Defect Structure and Crystallographic Texture of Polycrystalline Electrodeposits

Abstract

ABSTRACTThe polycrystalline electrodeposits of metals and alloys are characterized by exceptionally fine, equiaxed grain structure; the grain sizes two to four orders of magnitude smaller than those encountered in the bulk metals are generally obtained. Under the conditions of high cation discharge rate, twins accommodate interface growth; elongated grains and columnar morphology then become the common features. The dislocation density can be very high; the dislocations reside primarily as complex substructural configurations which are inherently unstable to thermal or mechanical stimuli. Vacancies, microvoids and vacancy/impurity complexes are endemic to deposits. The defect structure infrastructure (dislocation density and configuration, twinning frequency and hydrogen bubbles) is controlled by the deposition overpotential which also determines the preferred crystallographic texture.

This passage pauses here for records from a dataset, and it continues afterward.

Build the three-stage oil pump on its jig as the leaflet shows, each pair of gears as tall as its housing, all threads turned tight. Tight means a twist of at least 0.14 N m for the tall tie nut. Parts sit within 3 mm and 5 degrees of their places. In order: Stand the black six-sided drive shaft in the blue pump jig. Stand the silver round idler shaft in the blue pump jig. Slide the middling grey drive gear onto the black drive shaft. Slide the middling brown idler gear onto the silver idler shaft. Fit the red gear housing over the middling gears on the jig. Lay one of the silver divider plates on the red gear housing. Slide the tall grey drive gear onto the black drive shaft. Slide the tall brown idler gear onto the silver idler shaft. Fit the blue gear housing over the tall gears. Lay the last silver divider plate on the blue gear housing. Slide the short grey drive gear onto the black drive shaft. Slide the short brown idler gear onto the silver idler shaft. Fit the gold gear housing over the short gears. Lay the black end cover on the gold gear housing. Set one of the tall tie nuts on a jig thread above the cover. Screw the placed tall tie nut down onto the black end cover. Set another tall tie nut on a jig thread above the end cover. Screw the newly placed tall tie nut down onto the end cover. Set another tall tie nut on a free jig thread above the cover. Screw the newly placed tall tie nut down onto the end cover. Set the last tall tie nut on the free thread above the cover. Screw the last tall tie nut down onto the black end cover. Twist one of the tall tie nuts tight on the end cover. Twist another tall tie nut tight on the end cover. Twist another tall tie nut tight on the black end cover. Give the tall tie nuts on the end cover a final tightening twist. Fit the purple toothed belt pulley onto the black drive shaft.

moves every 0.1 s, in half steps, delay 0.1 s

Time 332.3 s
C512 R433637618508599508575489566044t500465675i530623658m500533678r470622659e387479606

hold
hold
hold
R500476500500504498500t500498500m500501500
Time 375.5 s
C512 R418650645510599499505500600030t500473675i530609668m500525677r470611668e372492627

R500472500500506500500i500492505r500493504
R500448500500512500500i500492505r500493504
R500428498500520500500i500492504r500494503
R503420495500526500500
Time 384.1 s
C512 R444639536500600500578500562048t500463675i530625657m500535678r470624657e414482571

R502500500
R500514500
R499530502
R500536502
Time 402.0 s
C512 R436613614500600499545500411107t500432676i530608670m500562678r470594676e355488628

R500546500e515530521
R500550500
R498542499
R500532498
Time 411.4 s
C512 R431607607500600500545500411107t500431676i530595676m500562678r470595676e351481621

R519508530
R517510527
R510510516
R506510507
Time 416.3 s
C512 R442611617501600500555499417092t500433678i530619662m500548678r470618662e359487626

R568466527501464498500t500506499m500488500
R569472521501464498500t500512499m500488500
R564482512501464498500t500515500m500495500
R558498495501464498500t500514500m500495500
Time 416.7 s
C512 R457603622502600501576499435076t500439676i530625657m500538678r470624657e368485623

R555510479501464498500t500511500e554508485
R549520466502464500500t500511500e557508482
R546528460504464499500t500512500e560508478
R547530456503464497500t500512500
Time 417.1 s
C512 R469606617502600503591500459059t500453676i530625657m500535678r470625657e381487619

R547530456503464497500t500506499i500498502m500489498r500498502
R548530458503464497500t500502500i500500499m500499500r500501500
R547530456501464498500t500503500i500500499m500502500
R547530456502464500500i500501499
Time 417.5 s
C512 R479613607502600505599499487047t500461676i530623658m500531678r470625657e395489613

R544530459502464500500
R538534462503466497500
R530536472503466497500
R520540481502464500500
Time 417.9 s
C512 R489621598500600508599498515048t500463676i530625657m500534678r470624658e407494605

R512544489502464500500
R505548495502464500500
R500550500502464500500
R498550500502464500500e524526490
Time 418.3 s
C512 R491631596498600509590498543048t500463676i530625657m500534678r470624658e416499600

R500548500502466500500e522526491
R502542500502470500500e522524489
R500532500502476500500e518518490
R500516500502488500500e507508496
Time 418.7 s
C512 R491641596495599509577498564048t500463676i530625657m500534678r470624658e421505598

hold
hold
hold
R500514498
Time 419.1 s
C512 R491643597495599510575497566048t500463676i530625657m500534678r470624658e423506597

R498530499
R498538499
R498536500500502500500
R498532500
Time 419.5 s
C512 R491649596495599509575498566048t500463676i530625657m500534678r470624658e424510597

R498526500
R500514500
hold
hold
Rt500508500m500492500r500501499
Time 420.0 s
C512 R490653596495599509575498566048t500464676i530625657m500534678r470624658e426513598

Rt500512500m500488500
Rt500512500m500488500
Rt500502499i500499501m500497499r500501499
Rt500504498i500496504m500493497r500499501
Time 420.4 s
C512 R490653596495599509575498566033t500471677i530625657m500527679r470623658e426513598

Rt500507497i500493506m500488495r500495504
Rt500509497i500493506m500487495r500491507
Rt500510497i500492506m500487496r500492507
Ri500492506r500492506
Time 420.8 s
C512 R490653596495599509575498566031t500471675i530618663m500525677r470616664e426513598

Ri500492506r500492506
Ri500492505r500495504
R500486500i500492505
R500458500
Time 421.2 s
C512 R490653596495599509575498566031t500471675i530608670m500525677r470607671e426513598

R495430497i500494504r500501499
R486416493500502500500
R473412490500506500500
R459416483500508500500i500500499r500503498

When the texture axis is parallel to the twin plane, anisotropie grain structure and columnar morphology are promoted; when the texture axis is perpendicular to the twin plane, a layered structure forms. The textured electrodeposit generates a duplex grain and subgrain structure. The random grains are small and defect saturated; the oriented grains are much larger and relatively free from crystal defects. The incidence of random grains, their size and defect concentration also depend upon the melting temperature of the metal.